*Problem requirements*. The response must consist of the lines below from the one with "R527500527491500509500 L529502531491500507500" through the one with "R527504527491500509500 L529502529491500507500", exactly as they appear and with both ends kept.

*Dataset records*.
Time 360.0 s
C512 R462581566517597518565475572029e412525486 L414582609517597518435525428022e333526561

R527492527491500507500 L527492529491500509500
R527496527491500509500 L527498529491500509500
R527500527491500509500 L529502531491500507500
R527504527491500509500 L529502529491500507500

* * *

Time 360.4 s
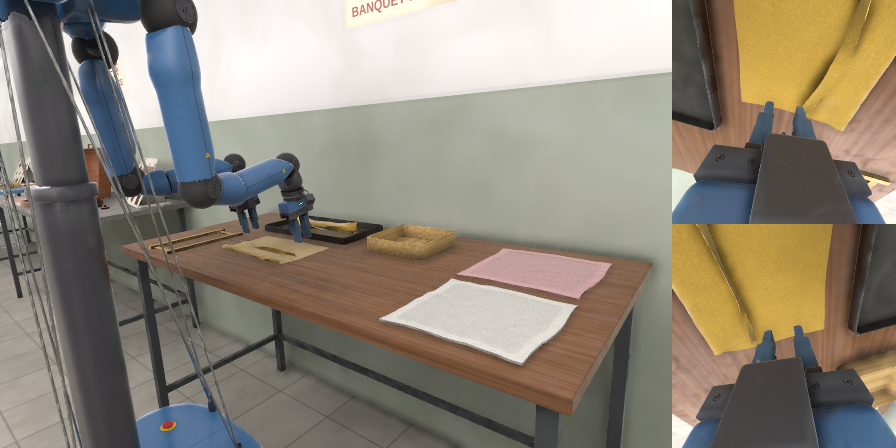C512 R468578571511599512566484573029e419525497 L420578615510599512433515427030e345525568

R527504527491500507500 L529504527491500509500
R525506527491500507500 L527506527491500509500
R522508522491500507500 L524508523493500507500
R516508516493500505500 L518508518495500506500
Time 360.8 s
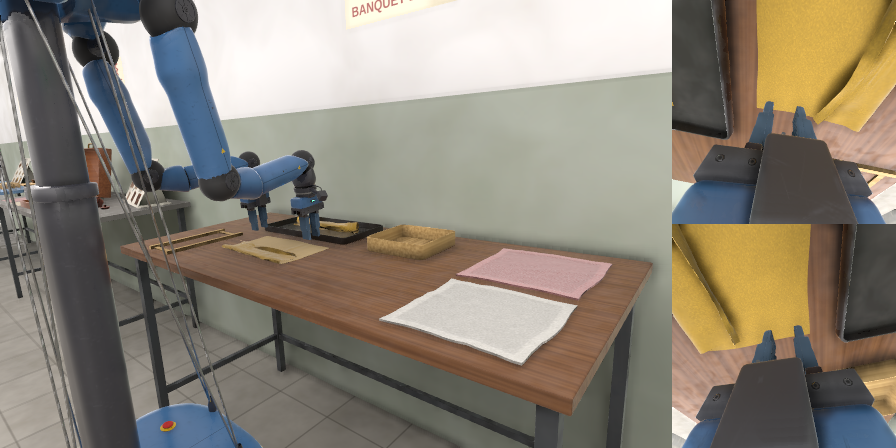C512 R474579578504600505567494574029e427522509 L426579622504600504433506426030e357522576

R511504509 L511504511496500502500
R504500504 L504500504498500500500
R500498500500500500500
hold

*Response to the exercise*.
R527500527491500509500 L529502531491500507500
R527504527491500509500 L529502529491500507500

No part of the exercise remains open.